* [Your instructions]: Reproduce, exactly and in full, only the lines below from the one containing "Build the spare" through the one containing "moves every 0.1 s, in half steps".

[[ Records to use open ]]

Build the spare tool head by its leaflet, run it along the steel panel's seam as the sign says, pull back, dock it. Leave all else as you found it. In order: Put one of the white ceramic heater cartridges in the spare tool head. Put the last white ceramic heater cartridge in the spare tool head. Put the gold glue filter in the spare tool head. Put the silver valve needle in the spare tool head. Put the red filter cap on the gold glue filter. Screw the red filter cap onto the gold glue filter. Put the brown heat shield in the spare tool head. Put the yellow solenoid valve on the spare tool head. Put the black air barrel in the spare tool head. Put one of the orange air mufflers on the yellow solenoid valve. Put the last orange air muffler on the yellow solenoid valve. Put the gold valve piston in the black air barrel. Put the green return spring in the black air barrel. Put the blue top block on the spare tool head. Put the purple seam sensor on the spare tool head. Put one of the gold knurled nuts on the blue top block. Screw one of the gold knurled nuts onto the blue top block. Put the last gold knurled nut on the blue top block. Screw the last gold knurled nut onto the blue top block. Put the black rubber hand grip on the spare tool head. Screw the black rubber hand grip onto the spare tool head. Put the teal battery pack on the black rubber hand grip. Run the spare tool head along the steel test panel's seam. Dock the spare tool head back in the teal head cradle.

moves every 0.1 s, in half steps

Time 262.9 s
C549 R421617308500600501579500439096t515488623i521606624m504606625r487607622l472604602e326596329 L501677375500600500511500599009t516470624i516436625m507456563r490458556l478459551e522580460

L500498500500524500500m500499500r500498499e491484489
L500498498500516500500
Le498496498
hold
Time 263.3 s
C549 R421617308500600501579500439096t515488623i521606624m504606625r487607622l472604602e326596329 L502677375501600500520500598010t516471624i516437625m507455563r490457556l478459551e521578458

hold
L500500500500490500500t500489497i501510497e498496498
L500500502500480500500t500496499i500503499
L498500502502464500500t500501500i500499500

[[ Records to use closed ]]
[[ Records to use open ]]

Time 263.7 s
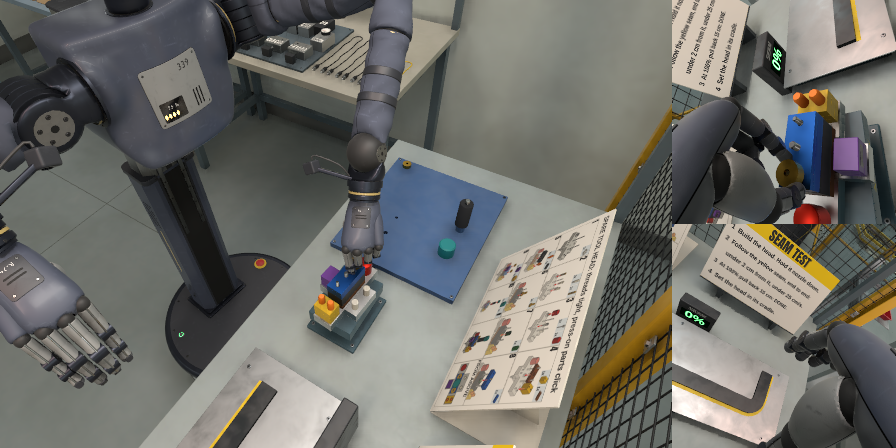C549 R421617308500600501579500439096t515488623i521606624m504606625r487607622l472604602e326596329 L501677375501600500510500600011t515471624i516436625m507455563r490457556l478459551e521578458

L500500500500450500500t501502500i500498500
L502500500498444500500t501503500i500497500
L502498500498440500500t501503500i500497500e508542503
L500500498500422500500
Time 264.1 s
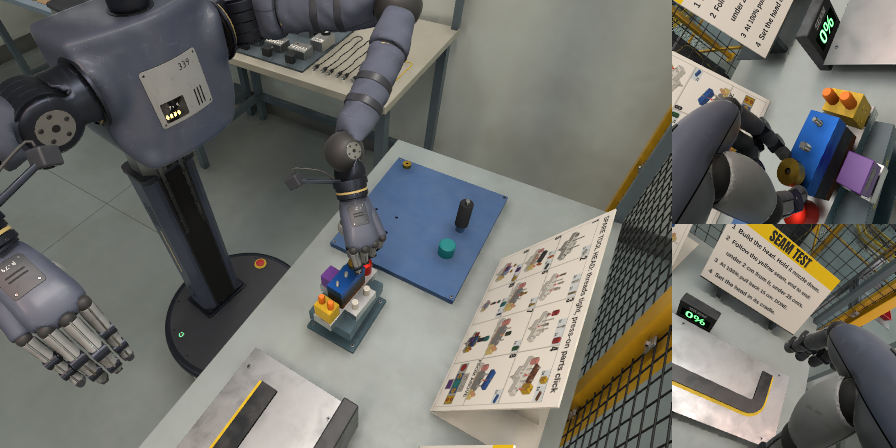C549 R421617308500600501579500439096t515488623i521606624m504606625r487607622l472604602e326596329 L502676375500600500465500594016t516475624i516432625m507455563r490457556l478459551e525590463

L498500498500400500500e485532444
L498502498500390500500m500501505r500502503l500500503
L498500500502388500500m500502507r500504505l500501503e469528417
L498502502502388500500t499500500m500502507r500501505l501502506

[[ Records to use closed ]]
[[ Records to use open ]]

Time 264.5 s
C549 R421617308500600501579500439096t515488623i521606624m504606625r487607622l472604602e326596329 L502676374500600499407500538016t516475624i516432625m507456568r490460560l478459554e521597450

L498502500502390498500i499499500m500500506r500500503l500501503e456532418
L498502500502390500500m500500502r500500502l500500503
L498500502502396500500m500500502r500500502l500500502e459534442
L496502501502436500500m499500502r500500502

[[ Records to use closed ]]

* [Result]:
Build the spare tool head by its leaflet, run it along the steel panel's seam as the sign says, pull back, dock it. Leave all else as you found it. In order: Put one of the white ceramic heater cartridges in the spare tool head. Put the last white ceramic heater cartridge in the spare tool head. Put the gold glue filter in the spare tool head. Put the silver valve needle in the spare tool head. Put the red filter cap on the gold glue filter. Screw the red filter cap onto the gold glue filter. Put the brown heat shield in the spare tool head. Put the yellow solenoid valve on the spare tool head. Put the black air barrel in the spare tool head. Put one of the orange air mufflers on the yellow solenoid valve. Put the last orange air muffler on the yellow solenoid valve. Put the gold valve piston in the black air barrel. Put the green return spring in the black air barrel. Put the blue top block on the spare tool head. Put the purple seam sensor on the spare tool head. Put one of the gold knurled nuts on the blue top block. Screw one of the gold knurled nuts onto the blue top block. Put the last gold knurled nut on the blue top block. Screw the last gold knurled nut onto the blue top block. Put the black rubber hand grip on the spare tool head. Screw the black rubber hand grip onto the spare tool head. Put the teal battery pack on the black rubber hand grip. Run the spare tool head along the steel test panel's seam. Dock the spare tool head back in the teal head cradle.

moves every 0.1 s, in half steps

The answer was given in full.